Yes. The trophy is made of 18-karat gold, which is 75% pure gold mixed with silver and copper for durability. It is not solid all the way through. The inside is hollow, which keeps the total weight at 6.175 kilograms rather than the 70 to 80 kilograms a solid gold version would weigh.
How much does the World Cup trophy weigh?
The trophy weighs 6.175 kilograms in total.
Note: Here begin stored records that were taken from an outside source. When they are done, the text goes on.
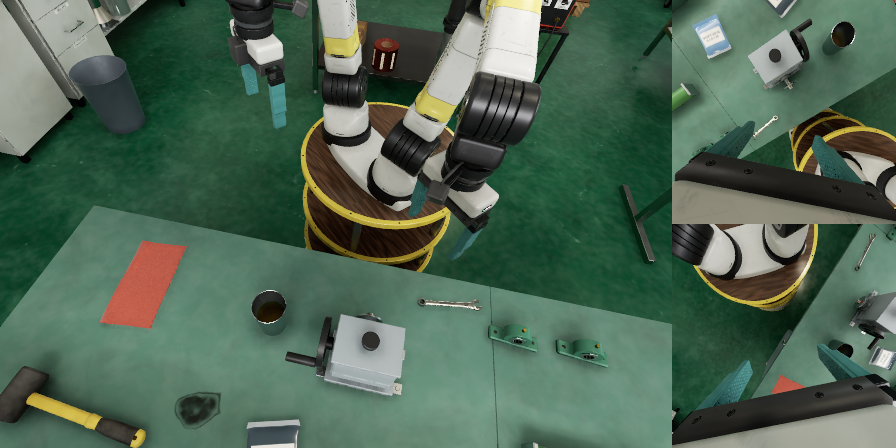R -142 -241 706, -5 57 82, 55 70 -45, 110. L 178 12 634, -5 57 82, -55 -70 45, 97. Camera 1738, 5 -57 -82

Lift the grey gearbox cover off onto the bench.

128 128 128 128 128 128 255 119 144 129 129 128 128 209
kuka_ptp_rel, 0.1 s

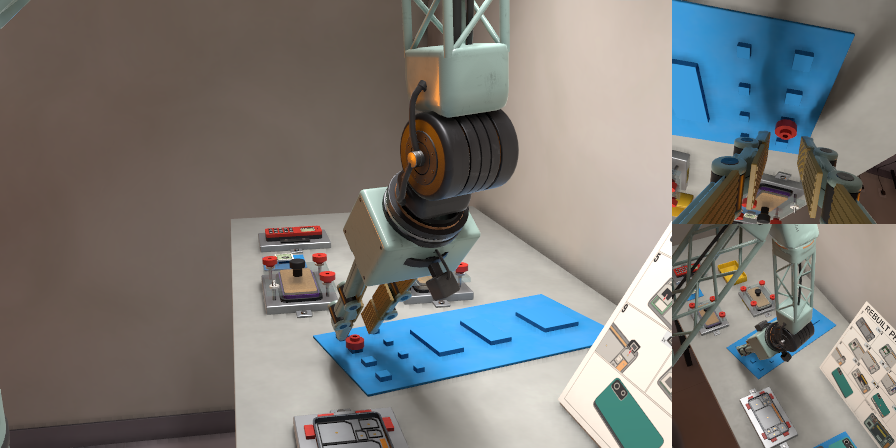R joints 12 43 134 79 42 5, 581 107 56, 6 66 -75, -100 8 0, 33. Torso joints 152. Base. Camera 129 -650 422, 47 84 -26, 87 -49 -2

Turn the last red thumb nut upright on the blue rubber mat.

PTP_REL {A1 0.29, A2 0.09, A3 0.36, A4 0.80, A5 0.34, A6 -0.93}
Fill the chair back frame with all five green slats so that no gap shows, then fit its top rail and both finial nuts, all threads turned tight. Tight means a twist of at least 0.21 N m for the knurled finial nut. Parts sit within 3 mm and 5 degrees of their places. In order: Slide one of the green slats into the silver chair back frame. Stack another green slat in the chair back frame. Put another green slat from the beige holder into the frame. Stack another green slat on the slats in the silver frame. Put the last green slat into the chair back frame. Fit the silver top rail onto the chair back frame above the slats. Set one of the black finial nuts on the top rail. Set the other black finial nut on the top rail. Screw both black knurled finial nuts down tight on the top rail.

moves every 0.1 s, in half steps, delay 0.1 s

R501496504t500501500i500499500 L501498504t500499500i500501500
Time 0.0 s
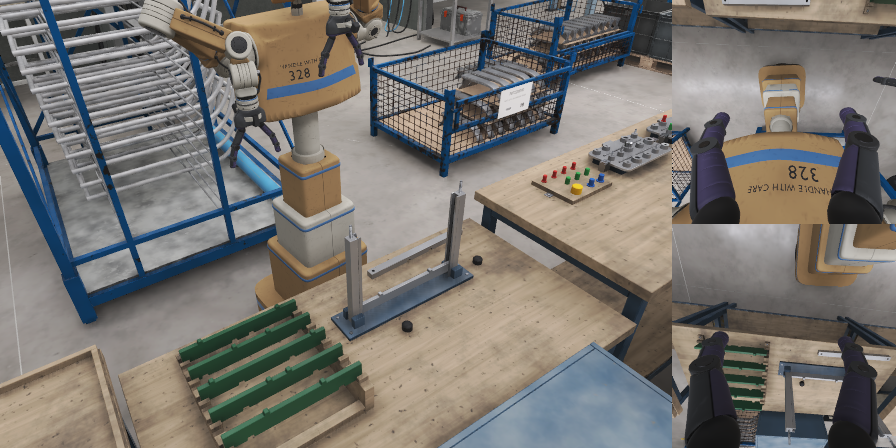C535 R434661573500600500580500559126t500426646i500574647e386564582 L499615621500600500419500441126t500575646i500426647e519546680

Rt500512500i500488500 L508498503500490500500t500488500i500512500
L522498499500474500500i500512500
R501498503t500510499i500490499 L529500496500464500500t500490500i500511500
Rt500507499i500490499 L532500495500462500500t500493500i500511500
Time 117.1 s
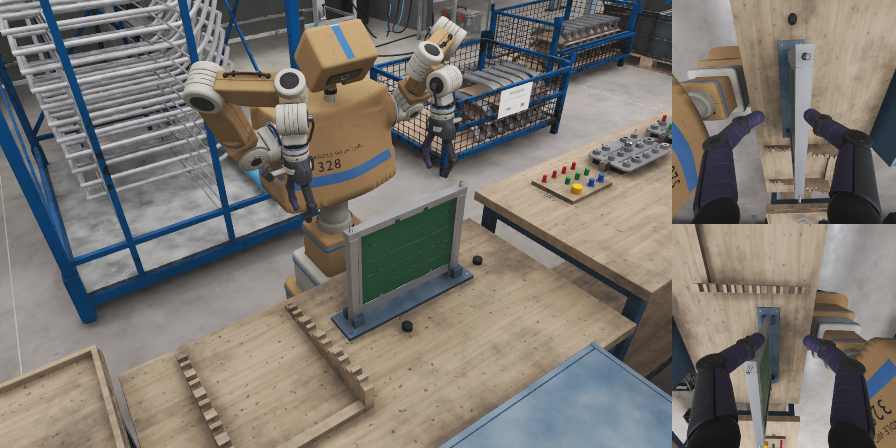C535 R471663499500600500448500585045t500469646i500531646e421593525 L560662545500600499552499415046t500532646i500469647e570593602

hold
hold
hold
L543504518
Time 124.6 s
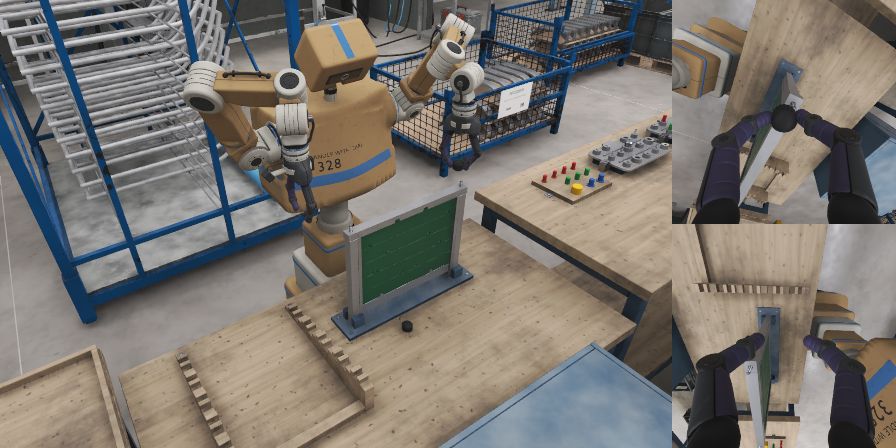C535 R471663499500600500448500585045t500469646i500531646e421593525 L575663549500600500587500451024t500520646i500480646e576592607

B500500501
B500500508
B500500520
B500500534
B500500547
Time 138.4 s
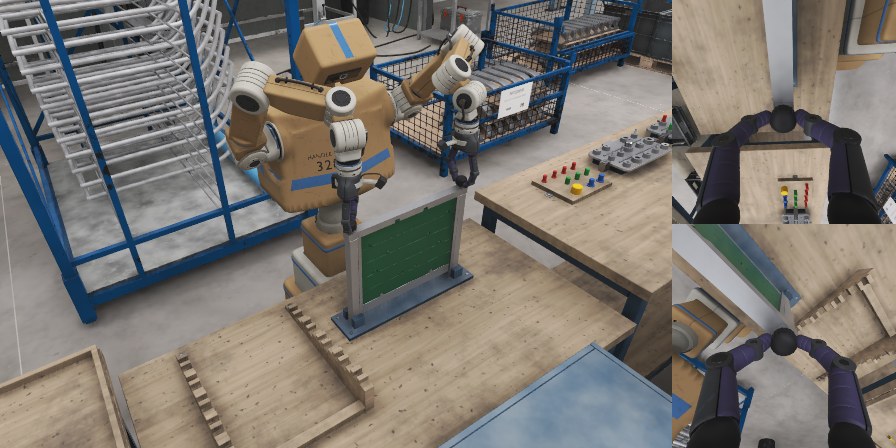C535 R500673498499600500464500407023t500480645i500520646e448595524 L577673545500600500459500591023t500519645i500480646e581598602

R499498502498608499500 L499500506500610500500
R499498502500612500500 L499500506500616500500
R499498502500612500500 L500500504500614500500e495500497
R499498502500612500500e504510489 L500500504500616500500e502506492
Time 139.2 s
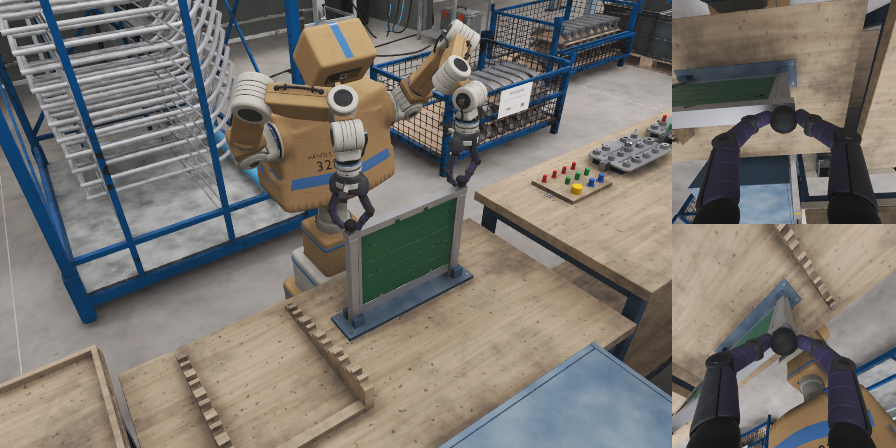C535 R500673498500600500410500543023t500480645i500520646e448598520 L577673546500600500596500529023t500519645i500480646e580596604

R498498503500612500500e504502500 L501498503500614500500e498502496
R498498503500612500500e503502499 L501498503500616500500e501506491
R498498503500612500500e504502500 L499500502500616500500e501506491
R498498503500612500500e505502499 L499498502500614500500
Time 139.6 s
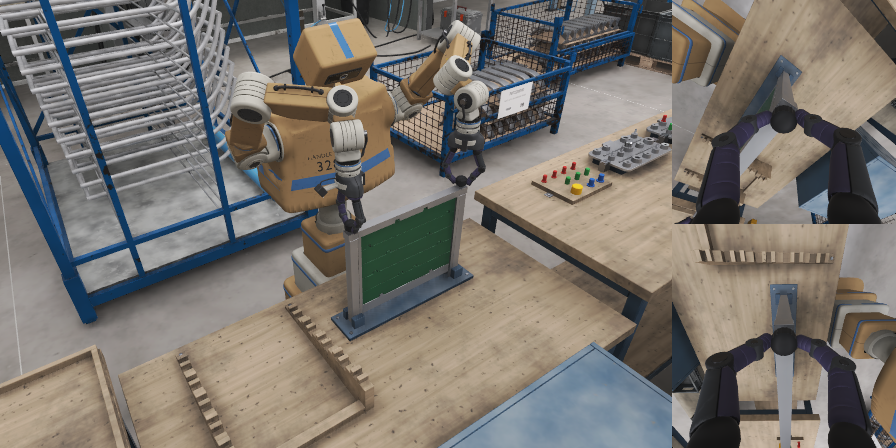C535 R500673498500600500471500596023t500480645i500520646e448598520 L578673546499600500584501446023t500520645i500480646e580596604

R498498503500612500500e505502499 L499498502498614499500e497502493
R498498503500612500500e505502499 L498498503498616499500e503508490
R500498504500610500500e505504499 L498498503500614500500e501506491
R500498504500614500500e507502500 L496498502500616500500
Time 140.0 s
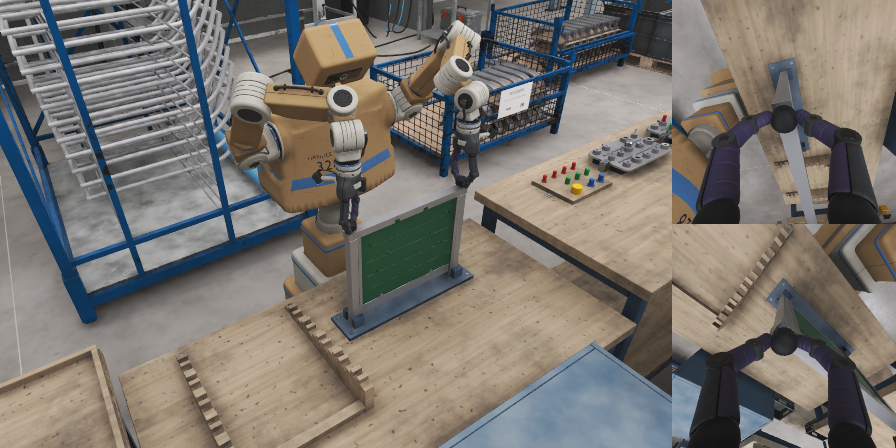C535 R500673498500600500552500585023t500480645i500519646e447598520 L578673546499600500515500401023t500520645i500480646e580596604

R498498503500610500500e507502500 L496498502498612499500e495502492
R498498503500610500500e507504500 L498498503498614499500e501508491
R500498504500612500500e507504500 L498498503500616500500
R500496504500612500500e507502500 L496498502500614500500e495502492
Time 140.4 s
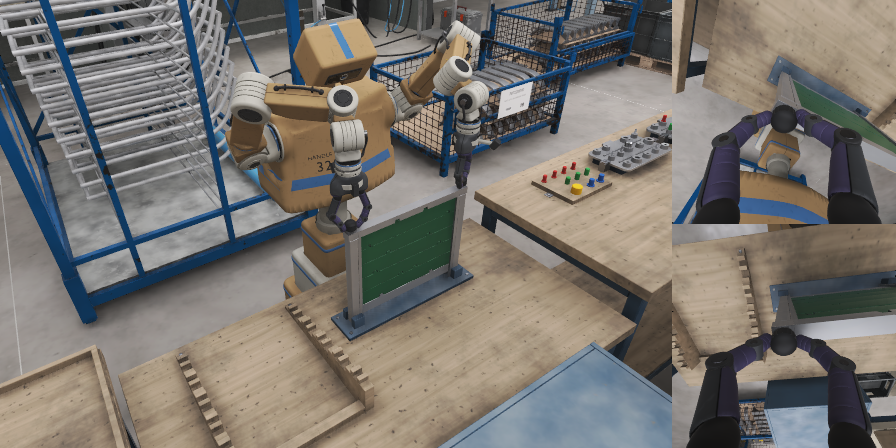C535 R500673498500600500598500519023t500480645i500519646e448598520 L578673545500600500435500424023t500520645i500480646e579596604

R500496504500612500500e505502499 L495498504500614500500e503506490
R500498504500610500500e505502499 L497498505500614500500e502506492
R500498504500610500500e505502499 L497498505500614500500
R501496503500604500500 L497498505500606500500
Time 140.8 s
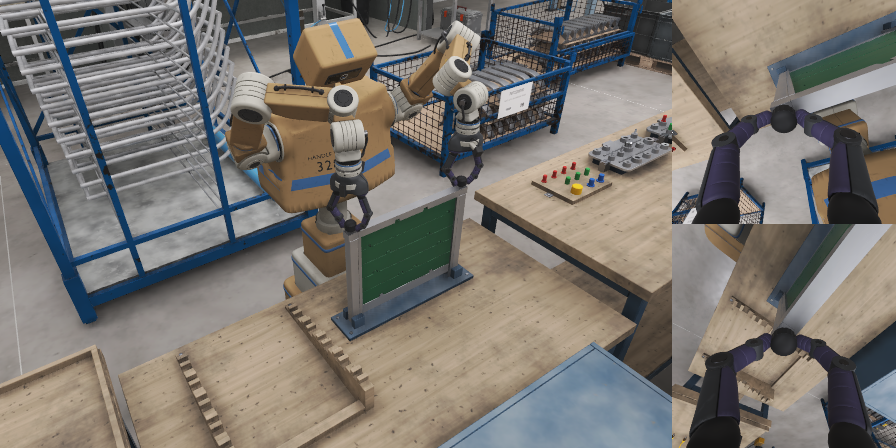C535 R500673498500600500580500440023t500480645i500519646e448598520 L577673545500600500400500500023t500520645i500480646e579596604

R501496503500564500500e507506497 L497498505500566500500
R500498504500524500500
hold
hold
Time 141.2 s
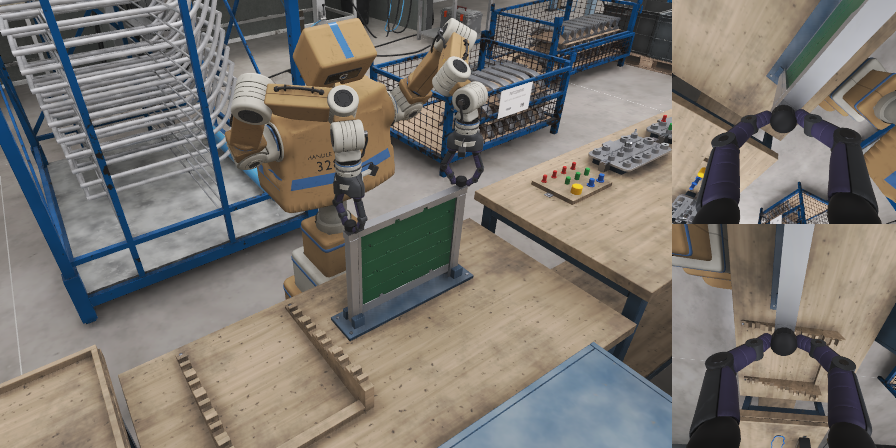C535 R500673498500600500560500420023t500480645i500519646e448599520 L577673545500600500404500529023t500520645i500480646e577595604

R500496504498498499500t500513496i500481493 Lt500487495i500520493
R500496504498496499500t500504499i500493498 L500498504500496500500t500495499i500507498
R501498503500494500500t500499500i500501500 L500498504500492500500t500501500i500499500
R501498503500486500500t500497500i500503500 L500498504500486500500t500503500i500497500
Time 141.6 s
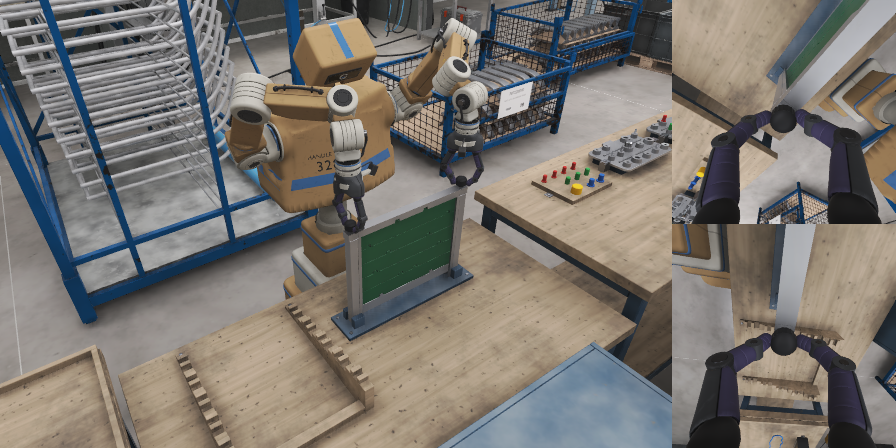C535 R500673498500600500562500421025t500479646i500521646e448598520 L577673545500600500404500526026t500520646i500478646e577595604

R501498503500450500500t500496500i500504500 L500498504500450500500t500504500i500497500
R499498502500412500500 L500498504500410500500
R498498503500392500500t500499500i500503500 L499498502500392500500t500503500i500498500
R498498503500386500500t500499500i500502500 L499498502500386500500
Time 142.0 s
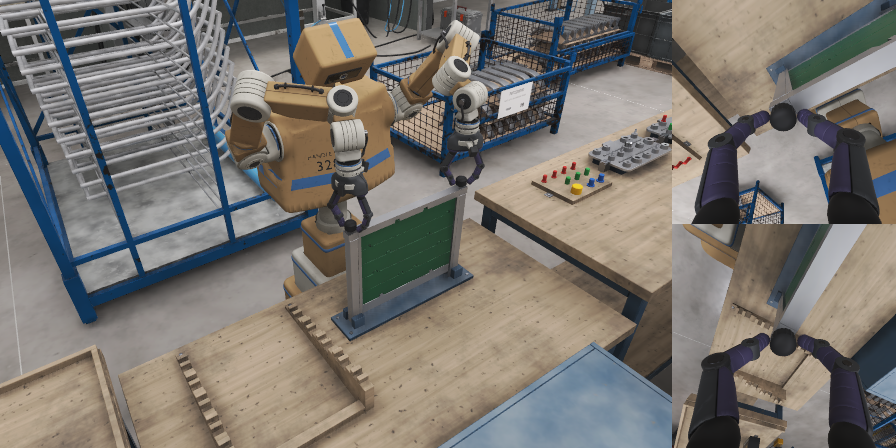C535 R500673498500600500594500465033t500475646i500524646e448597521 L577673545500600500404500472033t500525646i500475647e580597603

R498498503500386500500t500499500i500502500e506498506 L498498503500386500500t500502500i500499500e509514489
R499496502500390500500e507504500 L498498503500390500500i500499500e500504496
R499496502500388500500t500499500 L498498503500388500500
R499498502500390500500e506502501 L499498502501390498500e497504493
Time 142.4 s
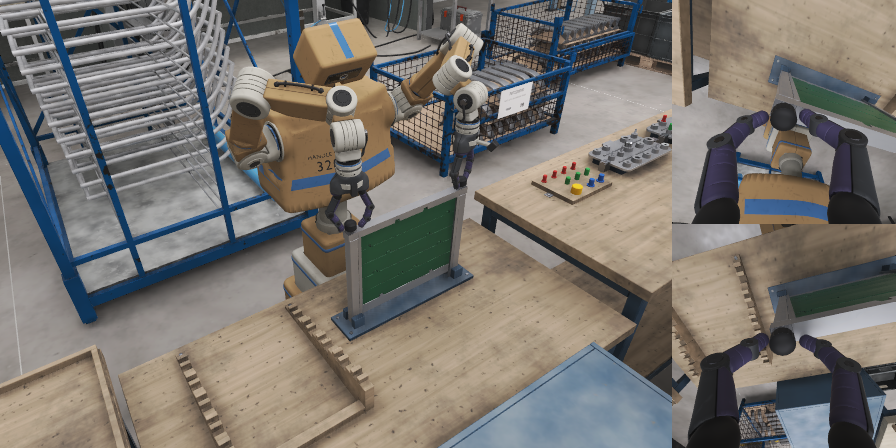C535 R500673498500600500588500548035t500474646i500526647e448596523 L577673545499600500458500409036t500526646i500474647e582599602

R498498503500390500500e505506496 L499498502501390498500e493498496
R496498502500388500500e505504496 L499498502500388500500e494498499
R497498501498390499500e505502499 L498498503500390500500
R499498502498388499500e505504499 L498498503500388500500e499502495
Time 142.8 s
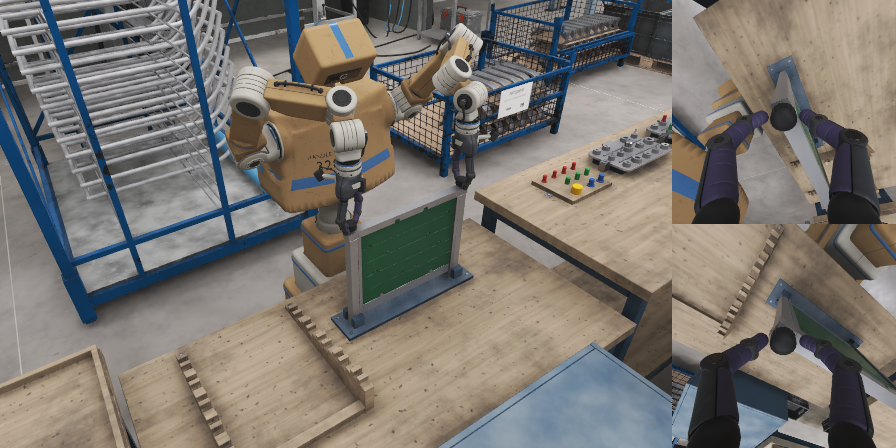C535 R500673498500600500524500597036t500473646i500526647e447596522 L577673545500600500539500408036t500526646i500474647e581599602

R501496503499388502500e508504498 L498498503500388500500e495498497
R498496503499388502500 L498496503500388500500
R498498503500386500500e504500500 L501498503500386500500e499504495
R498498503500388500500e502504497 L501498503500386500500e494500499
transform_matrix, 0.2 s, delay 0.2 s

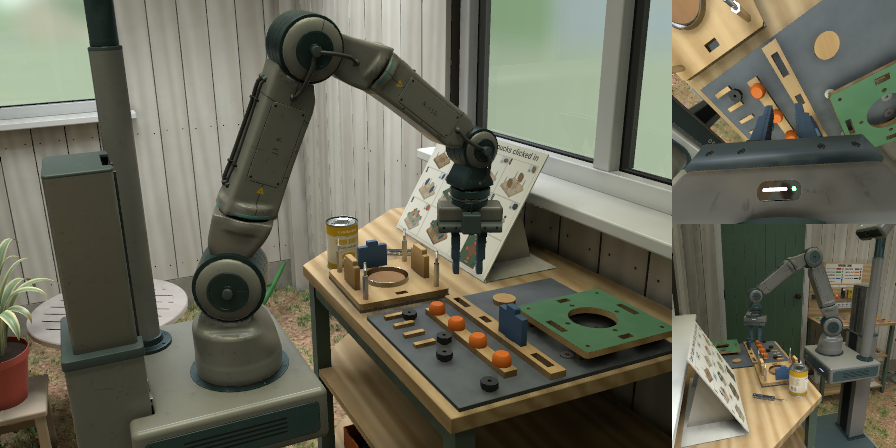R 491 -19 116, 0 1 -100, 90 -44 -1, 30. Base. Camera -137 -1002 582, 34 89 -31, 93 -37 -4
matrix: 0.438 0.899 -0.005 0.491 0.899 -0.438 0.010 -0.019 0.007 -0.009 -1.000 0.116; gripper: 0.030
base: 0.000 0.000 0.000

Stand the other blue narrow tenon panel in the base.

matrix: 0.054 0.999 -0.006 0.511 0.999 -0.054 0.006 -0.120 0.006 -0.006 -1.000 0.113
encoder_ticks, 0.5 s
The gold construction accounts for approximately 5 kilograms and the malachite base adds the remaining 1.175 kilograms.
Can the winning team keep the World Cup trophy?
No. The original trophy stays with FIFA and is kept at the FIFA Museum in Zurich. Winning nations receive a gold-plated bronze replica. Individual players each receive their own replica to keep permanently.
Who is allowed to touch the World Cup trophy?
FIFA restricts bare-handed contact to three groups: players and managers who have won the World Cup, heads of state, and select FIFA officials including the FIFA president. The rule exists because the original Jules Rimet Trophy was stolen twice, with the 1983 theft resulting in it being melted down and never recovered.
What happened to the original World Cup trophy?
The original Jules Rimet Trophy was given to Brazil in 1970 after they won their third World Cup. In 1983 it was stolen from the Brazilian Football Confederation headquarters in Rio de Janeiro and never found. Most experts believe it was melted down for its gold content.
How much will the 2026 World Cup winner receive in prize money?
The winner of the 2026 FIFA World Cup will receive $50 million in prize money, up from $42 million at the 2022 tournament in Qatar. FIFA has set aside $655 million in total prize funds across all 48 participating nations.
What is the World Cup trophy made of?
The trophy is made of 18-karat gold with a base of two bands of malachite, a green semi-precious stone. It was designed by Italian sculptor Silvio Gazzaniga and manufactured by GDE Bertoni in Italy. It stands 36.8 centimeters tall and has been used at every World Cup since 1974.